The future of the Chief Sustainability Officer
The rise of the CSO won’t be slowing down anytime soon.
In light of numerous climate-change-induced events occurring concurrently on a global scale, sustainability and ESG must be made key focal points for businesses to ensure future growth and security. Accordingly, acquiring a sustainability leader - namely a CSO - will be fundamental to shaping a successful strategy whilst maintaining a dynamic and innovative approach. Looking forward however, there must be clarity among the organisational structure, strategy and mission of the company to ensure the CSO can be as effective as possible within their role.

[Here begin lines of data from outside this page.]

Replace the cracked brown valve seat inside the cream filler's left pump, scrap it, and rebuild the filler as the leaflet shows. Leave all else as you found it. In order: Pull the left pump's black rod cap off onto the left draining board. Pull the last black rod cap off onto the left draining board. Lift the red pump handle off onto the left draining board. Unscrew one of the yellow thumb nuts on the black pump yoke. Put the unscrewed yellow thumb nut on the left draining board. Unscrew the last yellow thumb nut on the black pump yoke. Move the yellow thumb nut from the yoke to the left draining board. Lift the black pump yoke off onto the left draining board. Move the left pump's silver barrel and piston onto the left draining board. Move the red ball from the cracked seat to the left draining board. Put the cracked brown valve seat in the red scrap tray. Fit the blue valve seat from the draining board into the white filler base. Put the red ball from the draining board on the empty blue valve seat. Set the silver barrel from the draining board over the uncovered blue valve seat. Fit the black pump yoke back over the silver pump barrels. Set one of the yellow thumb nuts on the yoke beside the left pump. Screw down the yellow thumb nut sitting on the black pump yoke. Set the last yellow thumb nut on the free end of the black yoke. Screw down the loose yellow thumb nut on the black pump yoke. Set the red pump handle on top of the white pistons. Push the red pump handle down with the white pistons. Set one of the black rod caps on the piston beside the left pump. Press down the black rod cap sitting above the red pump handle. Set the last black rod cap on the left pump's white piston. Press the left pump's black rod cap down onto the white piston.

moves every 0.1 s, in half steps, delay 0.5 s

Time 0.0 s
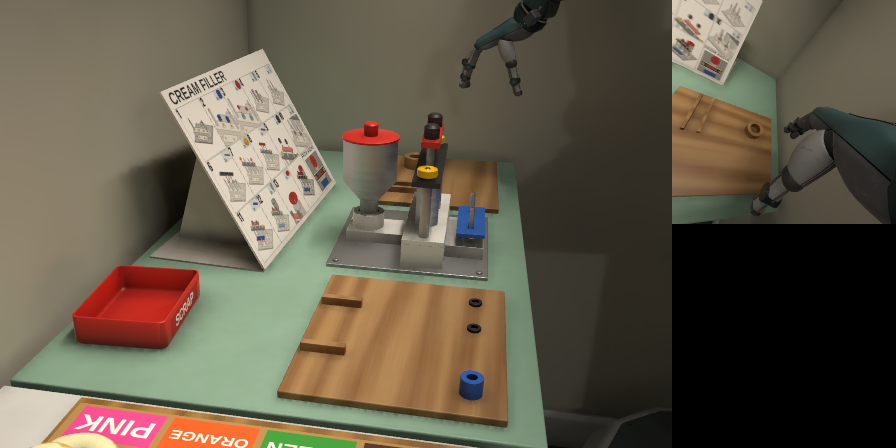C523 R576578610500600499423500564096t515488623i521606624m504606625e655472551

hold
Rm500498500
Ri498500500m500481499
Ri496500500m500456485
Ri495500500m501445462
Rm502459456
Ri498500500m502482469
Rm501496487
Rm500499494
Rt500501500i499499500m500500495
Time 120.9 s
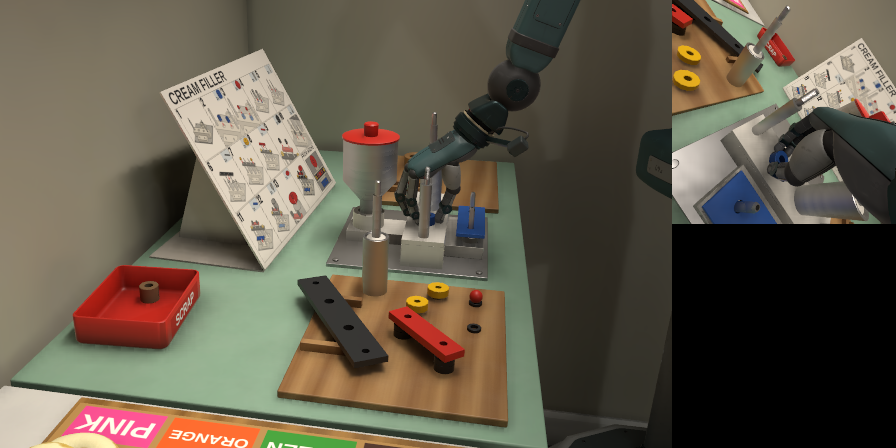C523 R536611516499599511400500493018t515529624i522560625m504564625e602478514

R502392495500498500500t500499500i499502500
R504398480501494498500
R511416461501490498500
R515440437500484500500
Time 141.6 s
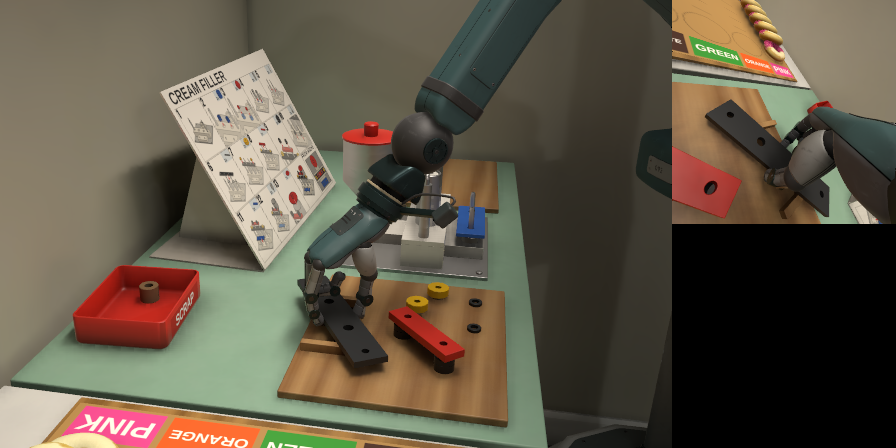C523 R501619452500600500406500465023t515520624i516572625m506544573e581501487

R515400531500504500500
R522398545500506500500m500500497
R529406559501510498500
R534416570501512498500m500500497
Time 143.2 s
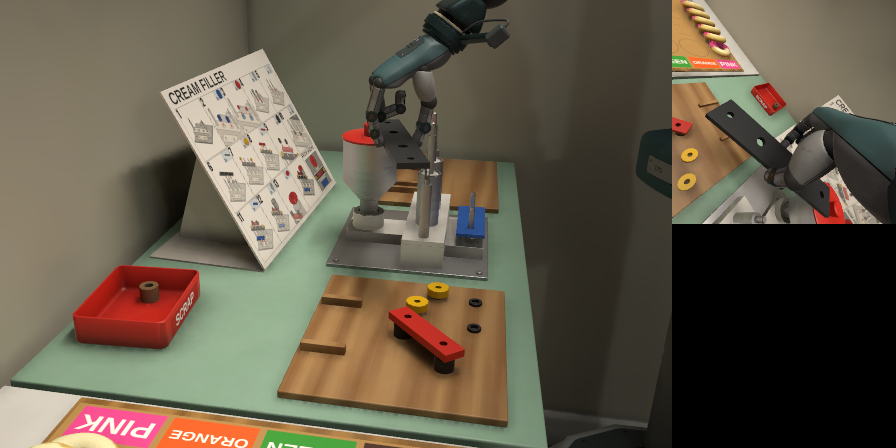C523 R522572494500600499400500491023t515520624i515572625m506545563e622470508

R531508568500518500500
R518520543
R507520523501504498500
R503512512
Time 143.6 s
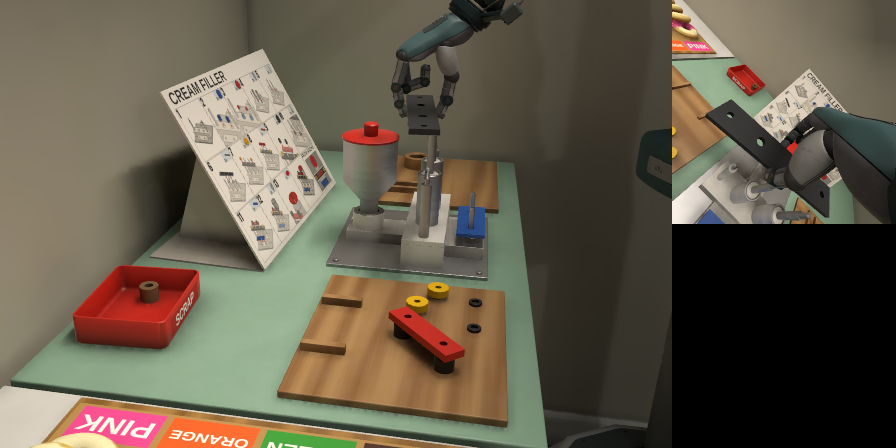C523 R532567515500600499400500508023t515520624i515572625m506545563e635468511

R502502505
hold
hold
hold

A study found 41% of businesses integrated ESG criteria in the variable remuneration of managers and among the criteria taken into account, the number one was CO2 emission reduction. Meanwhile, 75% of CEOs stating that they expect ESG & sustainability management pressure to intensify over the next three years, the expected continuation in growth of CSO hires in the coming years reflects a necessity to meet the expectations of internal and external stakeholders. Some specific examples of factors driving this expansion include:
- Companies are looking to bring CSOs on board to provide internal alignment and education to address growing demands from both employees and external stakeholders, particularly concerning their environmental footprint, health and safety, energy efficiency, and social responsibility.
- There is therefore a growing pressure for companies and organisations to bring on a high-level external representative who can serve as a point of contact with internal and external stakeholders regarding key sustainability issues.

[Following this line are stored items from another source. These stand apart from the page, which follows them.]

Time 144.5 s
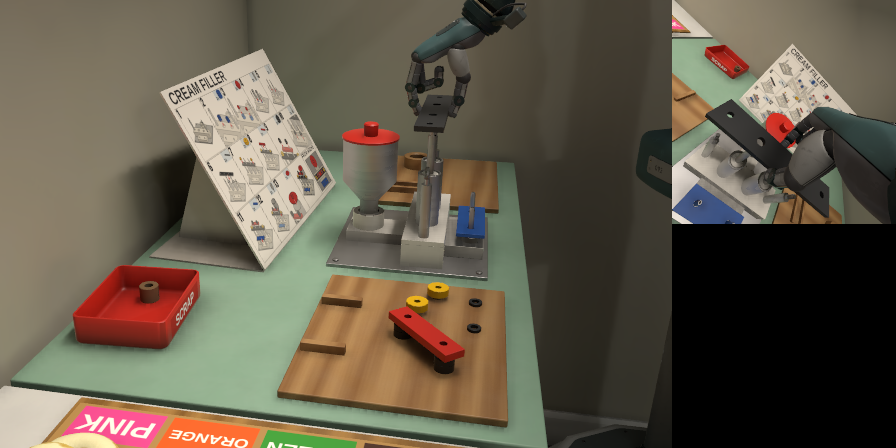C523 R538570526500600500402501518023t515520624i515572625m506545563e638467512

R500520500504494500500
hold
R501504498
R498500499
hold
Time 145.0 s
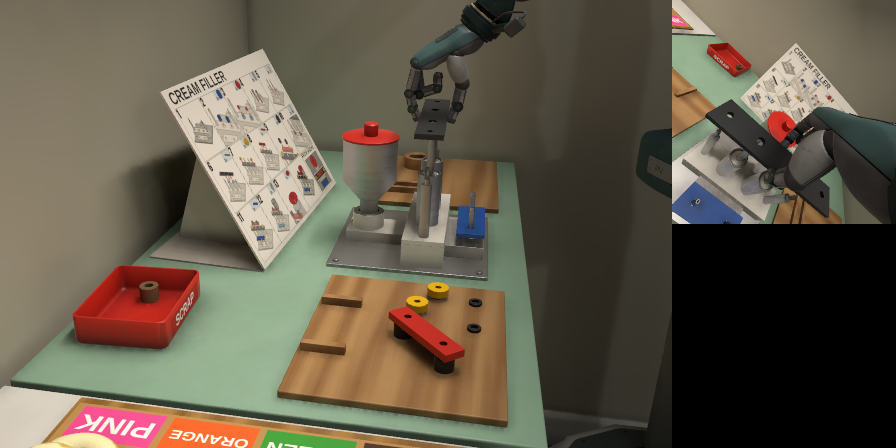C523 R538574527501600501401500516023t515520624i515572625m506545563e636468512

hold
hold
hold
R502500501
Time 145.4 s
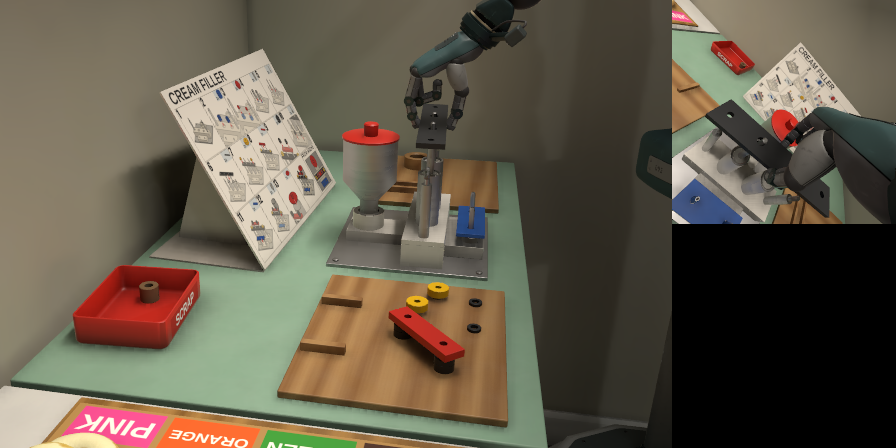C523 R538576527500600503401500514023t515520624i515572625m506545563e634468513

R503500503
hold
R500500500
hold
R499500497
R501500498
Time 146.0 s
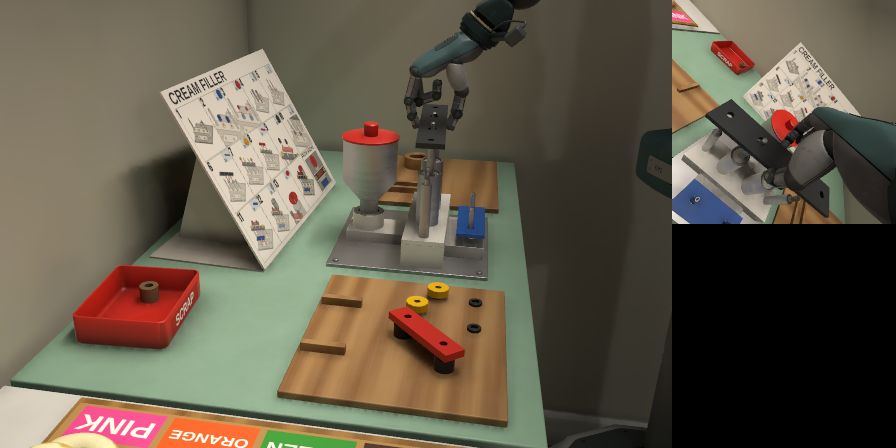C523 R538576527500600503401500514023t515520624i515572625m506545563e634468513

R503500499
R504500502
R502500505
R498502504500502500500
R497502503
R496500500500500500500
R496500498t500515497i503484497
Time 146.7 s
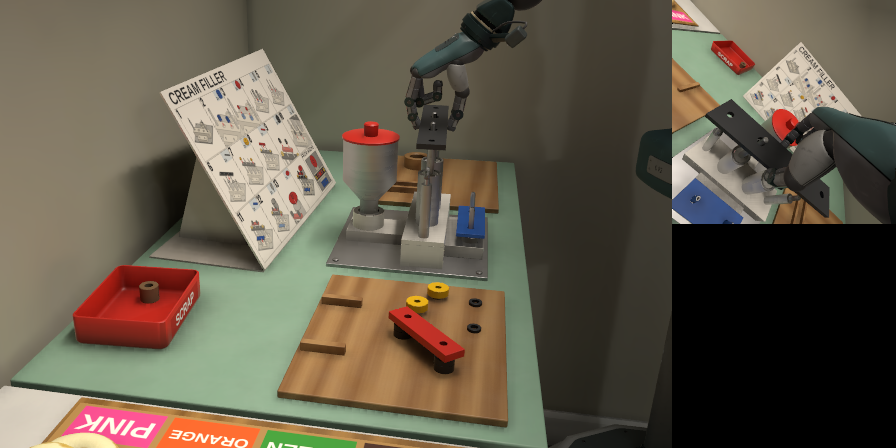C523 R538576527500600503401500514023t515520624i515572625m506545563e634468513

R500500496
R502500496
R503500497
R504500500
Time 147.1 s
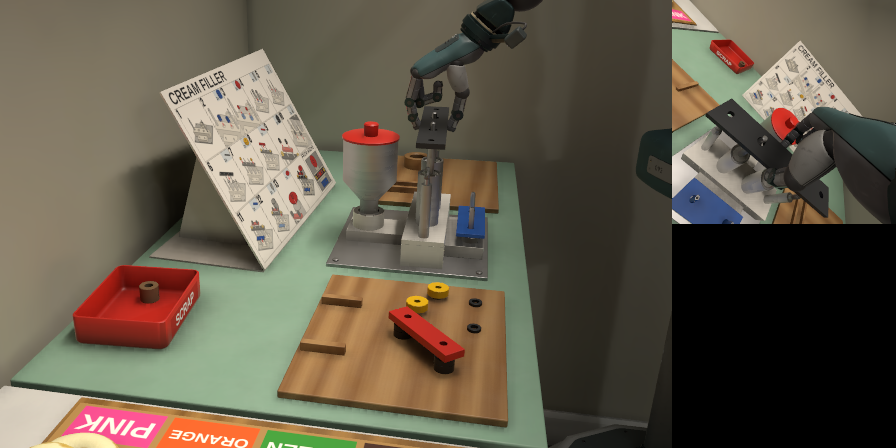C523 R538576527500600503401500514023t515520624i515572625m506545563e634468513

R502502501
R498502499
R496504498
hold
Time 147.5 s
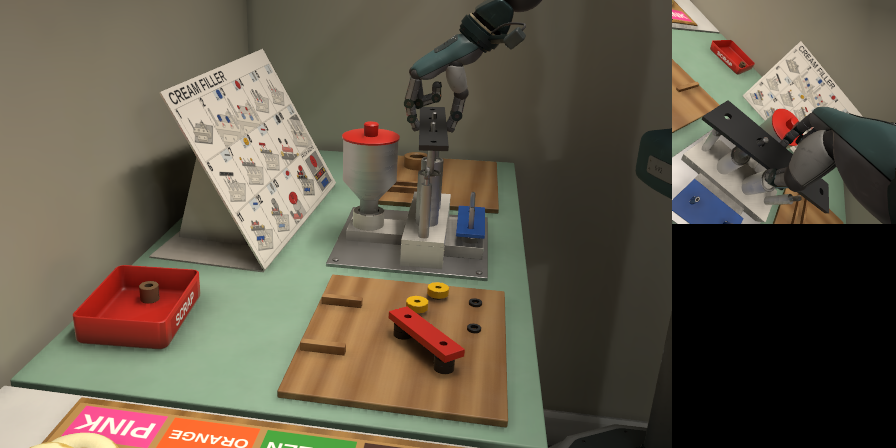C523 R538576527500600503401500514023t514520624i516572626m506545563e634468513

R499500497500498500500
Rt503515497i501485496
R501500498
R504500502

- There is increasing pressure for companies to develop and implement a comprehensive sustainability strategy that is aligned with the company’s specific business objectives and processes. A well-developed and implemented sustainability strategy is increasingly crucial in driving value creation.
- An increase in ESG reporting requirements and directives necessitates a senior management position to oversee reporting issues and financial risk-related issues across various departments.
- Finally, as found by PWC, companies with CSOs are better ESG performers and therefore have a competitive advantage.
How future CSOs set up management and oversight is crucial to the effective execution of their function. Furthermore, it is also crucial to the organisation’s credibility on ESG and sustainability-related issues. Therefore, the future will inevitably see different firms requiring different types of CSOs to drive transformation.
Moreover, for future ESG strategies to be effectively implemented, it will be increasingly important for CSOs to focus upon:
- Taking ownership of ALL of the aforementioned responsibilities.
- Ensuring that not only sustainability but social and governance factors are also made a central focus within the wider ESG strategy.
- Defining where there are gaps, and closing these gaps.
In summary, companies can’t sit on the fence. You’re either part of the solution or part of the problem.
Growing societal and regulatory demands and increasing pressure from internal and external stakeholders pose vast financial risks to businesses that do not take action against climate change. Meanwhile, companies that do not implement an actionable and meaningful ESG strategy within their operations will not benefit from such value creation.